|The World Trade Center, September 11, 2001.|
Shell-shocked is the best way to describe how I felt by the end of the day on Tuesday, September 11, 2001. The day started out ordinarily enough. I was a junior at the Kansas City Art Institute, and, as an upperclassman, I finally had tons of creative freedom and the opportunity to get into the classes I was really excited to take. Like every non-studio day that semester, I had gotten up early to attend my Performance Art elective. It wasn’t always easy to wake up after late nights in studio, but I really loved everything I was learning. Our class was tiny, with no more than five or seven students. We were all sitting in a circle on the floor of Epperson Auditorium, the school’s main lecture hall, discussing the day’s chosen topic. A student who was not in our class came in the side door and told us the US had come under attack by terrorists. He also said the Media Center was playing the footage on TV.
Our teacher was permissive, so we all headed from our building across the sidewalk to the building next door, where the Media Center was located. We all felt a sense of excitement, as if we were going on a field trip. It was fun to have our normal schedule shaken up. None of us had any reason to suspect or expect the worst. As we entered the building, one of the long-time Art History professors came running down the stairs looking bewildered and more disheveled than usual. As he passed by, he said, “This is what the US gets for its defiance.” (You have to remember, the 9/11 attack took place less than a year after the United States had pulled out of the Kyoto Protocol. It was not a leap to think American attitudes on international issues and the environment might have had something to do with the attack.) That was the first signal that something was clearly very wrong. Whatever had happened was severe enough to scare the heck out of an old hippie who seemed to have witnessed it all.

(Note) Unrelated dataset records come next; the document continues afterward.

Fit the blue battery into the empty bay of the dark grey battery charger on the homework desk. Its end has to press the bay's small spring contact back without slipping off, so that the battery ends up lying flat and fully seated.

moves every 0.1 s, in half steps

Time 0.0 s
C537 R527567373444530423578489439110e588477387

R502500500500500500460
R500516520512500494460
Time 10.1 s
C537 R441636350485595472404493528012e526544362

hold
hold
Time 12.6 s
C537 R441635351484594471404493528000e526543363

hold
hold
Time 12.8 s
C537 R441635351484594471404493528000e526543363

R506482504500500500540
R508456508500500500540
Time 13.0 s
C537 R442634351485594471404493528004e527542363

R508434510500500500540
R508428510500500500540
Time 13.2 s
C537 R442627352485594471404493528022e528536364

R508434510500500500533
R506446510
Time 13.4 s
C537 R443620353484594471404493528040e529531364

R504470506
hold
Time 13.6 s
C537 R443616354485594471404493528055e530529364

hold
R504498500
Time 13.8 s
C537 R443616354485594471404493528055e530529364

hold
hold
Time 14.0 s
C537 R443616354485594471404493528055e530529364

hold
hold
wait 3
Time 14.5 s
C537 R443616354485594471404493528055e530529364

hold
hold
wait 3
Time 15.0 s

When we got upstairs, the room was full of people. I sat on an empty stool in the back row. A TV on a cart had been pulled front and center. I saw the New York skyline covered with billowing smoke. I turned to the guy sitting beside me and asked, “What’s going on?” He said one of the towers of the World Trade Center had fallen down. I said, “What do you mean, it fell down?” Then, as I watched, I saw the second tower follow the first to the ground floor by floor by floor. I still don’t think I understood what was happening. I don’t think any of us did.
I don’t remember if I went to any other classes that day or if they were canceled. All I remember is sitting on my best friend’s couch, where we watched hours and hours of news footage. I don’t think we could watch the Twin Towers fall enough times. We listened to eyewitness accounts and stories of survival. We watched firefighters, police officers and EMTs canvass the area. We flipped the channels for new footage and information. We never tired of hearing the same details repeated, clarified, and then reworded again. I don’t think I even blinked that day - except when I was crying. We just couldn’t understand how or why the Twin Towers and all those lives were simply gone.
Either a day or a week later, the campus gathered together for a candlelight ceremony. Afterward, we painted banners to send to New York. As I recall, none of the work was particularly good. I don’t know if the paintings ever actually made it to New York. I don’t know if it even matters. The action of painting felt good; it was a cathartic group event. We were stuck in the Midwest and unable to see or help anyone in New York. There was such a strong desire and a need to DO SOMETHING. Like a lot of people, I think what I was feeling for the first time was a joint patriotic goal in the PRESENT to work toward. This was nothing read in a history book. I was INVOLVED. I wanted New York to heal, but I had no idea how to make that happen.
I didn’t know where the actions of that early morning would lead, but I knew whatever happened, it would be bloody and more innocent lives would certainly be lost. Already, I heard people calling for payback and Saddam Hussein’s head. I am not sure if I learned the word Taliban that day or not, but it and the name Osama bin Laden entered my vocabulary soon enough. Overall, I felt fearful and worried for the lives of Americans and non-Americans alike.
Fear became a steady state of being in the United States. For the first time in my life, I felt like the United States was vulnerable to outside forces. It seemed like the main political goal was for America to secure itself from THE OTHER, no matter what the cost. I remember hearing the words “Terror Alert” so often, they became meaningless. It was just the status quo. I think about the kids I work with in my new job in higher education. The majority of them are no older than 22. Most of them developed their political consciousness in a United States changed by 9/11, its aftershocks and the rhetoric that has developed as a result.
My sister, an 8th grade English and Social Studies teacher, has students who have NO memories whatsoever of a pre-9/11 world. What do we tell them? How do we explain this event to people who haven’t yet been born? All I know is the last ten years have passed quickly, and they have wrought many changes, some I agree with and some I don’t. At the same time, daily life remains, in many ways, unchanged. I wish I knew where we would be on the 20th anniversary of 9/11, but I can’t predict it. I hope we are recovered and more hopeful as a nation. I hope the people who lost loved ones or experienced horrors that day find peace. I hope all the societies we have affected since then will be on their way to recovery, too. I hope I can have something personal and true to tell my (future) children about that day and about these past ten (and forthcoming) years.
What were your experiences of the original 9/11? How have they influenced you and how you think today?